Skift Take

Consider the big changes ahead for HomeAway, including making its listings online bookable, supplementing subscription fees with commission payments, introducing a booking fee for travelers and getting integrated with Expedia. When you further take into account competition from Airbnb, Booking.com, TripAdvisor and a bevy of local rivals, there is a helluva lot of risk ahead.

As Expedia Inc. closes on its $3.9 billion acquisition of vacation-rental leader HomeAway today, it is worth noting that Expedia is buying a company that is likely to be considerably less profitable over the next few years than what Expedia was initially led to believe in talks with HomeAway officials.

Specifically, an estimated $86 million less profitable in 2018, for example.

In documents Expedia filed with the U.S. Securities and Exchange Commission December 11 and November 16, 2015, HomeAway revealed that its board of directors found fault with HomeAway management’s draft financial forecasts for 2016 to 2018 that were given on October 5 to Expedia and two other unidentified companies that were participating in HomeAway’s sales process.

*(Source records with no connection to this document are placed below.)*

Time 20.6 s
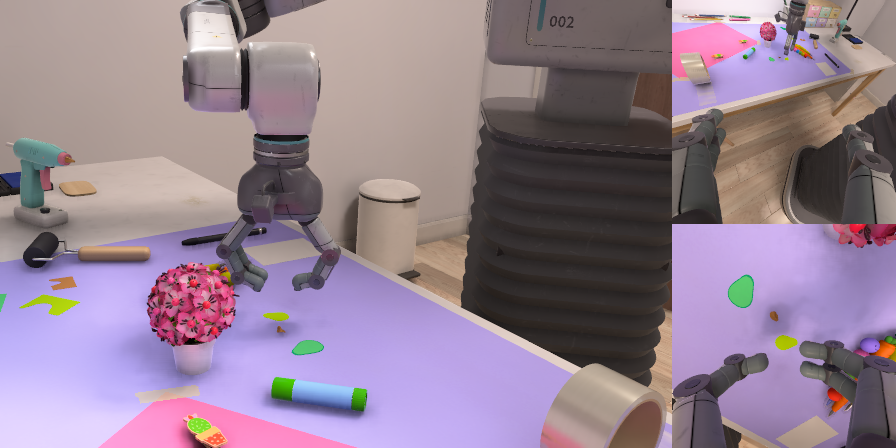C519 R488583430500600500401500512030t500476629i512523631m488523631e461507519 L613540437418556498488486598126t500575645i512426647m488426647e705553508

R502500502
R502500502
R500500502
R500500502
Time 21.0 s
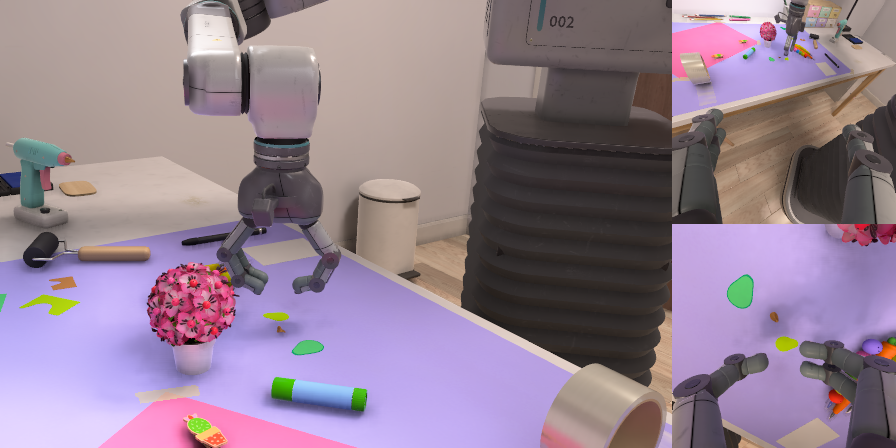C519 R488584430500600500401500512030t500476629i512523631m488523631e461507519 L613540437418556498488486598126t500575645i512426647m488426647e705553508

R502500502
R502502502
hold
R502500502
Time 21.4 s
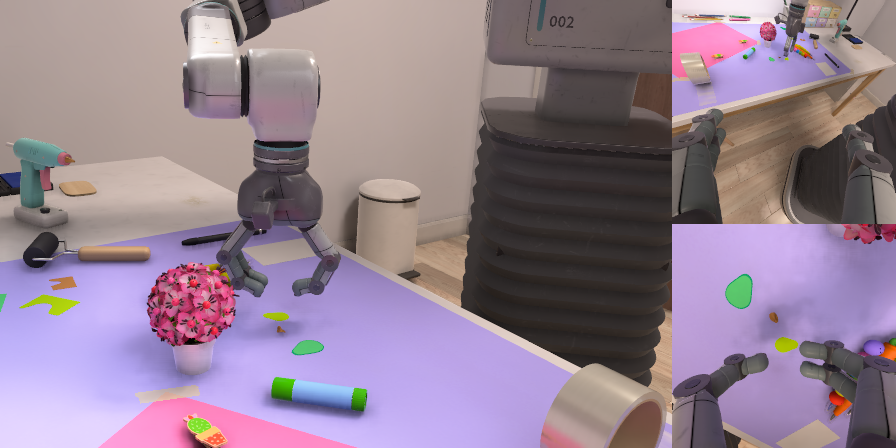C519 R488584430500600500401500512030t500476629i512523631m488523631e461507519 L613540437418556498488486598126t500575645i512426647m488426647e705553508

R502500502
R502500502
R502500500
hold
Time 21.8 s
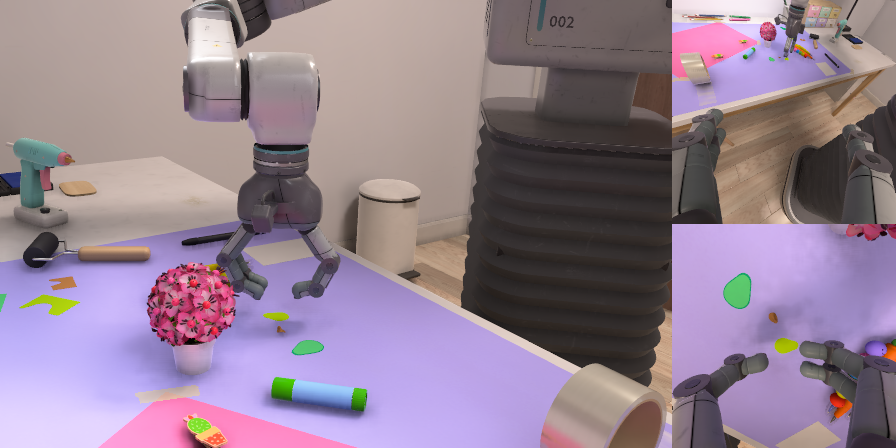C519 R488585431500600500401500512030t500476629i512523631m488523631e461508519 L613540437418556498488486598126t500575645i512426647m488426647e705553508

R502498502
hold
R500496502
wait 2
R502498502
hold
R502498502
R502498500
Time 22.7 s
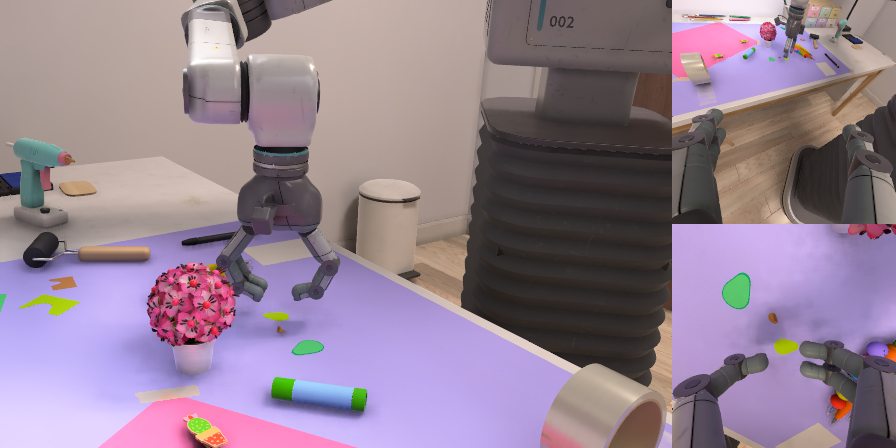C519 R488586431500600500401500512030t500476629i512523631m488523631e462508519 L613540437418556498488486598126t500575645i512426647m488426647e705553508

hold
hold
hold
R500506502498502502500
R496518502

The board determined that HomeAway’s October 5 draft financial projections, which the board reviewed but did not formally approve, underestimated the business-model risks that HomeAway and an acquirer would have to deal with as HomeAway transitions to making virtually all of the properties it displays online bookable and introduces a traveler booking fee.

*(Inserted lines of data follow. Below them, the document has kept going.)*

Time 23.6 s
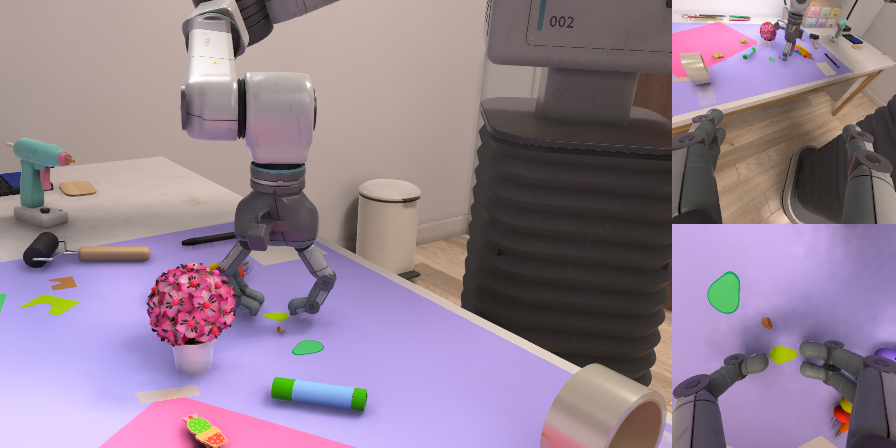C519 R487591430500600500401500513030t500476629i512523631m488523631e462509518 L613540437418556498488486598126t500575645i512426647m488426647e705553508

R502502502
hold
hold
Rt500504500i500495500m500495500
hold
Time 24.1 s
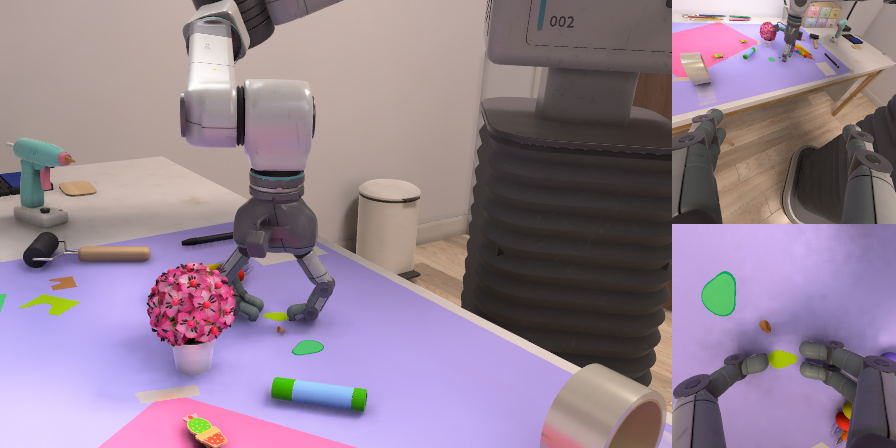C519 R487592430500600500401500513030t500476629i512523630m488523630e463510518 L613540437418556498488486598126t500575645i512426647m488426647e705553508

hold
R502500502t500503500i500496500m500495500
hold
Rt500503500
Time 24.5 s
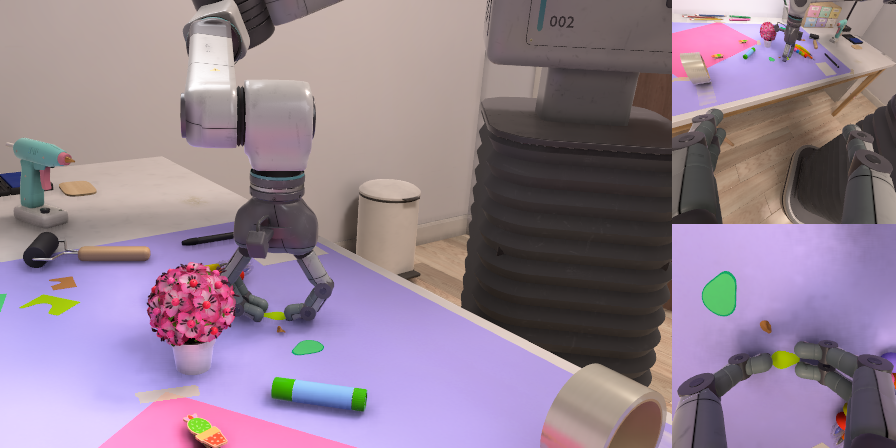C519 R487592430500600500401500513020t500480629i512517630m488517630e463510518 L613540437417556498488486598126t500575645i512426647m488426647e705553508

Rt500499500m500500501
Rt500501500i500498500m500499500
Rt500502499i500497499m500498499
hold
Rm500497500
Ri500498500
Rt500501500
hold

Underestimated the Business Model Risks

HomeAway management came up with a new set of tamped-down financial projections October 30 that the board approved and gave to Expedia six days before the agreement was signed November 4.

At the board’s instructions, the October 30 financial estimates for 2016 to 2018 gave more weight to the potential for supplier disruptions tied to the new business model and platform migrations; “price elasticity for travelers” renting vacation homes; search engine optimization risks; marketing inefficiencies, and HomeAway’s relative inexperience in platform migrations.

The following charts show HomeAway management’s rosier October 5 financial projections and the reduced adjusted EBITDA (earnings before interest, tax, depreciation and amortization) numbers in its October 30 forecasts.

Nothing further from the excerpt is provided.